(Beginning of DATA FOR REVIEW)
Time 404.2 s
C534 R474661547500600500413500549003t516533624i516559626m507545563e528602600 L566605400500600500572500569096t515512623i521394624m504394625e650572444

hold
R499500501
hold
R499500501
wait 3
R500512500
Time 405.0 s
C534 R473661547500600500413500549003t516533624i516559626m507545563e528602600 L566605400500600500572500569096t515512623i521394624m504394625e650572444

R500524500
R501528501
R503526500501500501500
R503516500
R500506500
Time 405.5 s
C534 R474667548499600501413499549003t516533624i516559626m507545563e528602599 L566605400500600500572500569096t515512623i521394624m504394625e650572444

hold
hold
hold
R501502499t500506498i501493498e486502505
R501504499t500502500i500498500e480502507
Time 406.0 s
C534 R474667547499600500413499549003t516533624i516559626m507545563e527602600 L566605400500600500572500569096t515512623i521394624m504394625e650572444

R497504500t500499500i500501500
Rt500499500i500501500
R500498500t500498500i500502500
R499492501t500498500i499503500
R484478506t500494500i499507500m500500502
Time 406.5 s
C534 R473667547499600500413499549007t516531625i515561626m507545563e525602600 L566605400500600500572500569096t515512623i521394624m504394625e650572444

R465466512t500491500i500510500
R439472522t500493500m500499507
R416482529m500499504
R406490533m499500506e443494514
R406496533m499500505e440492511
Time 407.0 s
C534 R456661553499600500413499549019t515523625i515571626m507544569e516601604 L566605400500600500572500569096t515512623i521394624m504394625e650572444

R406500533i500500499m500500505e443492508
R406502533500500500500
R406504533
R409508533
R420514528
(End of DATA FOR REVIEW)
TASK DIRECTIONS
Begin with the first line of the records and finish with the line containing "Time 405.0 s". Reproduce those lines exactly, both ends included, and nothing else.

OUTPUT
Time 404.2 s
C534 R474661547500600500413500549003t516533624i516559626m507545563e528602600 L566605400500600500572500569096t515512623i521394624m504394625e650572444

hold
R499500501
hold
R499500501
wait 3
R500512500
Time 405.0 s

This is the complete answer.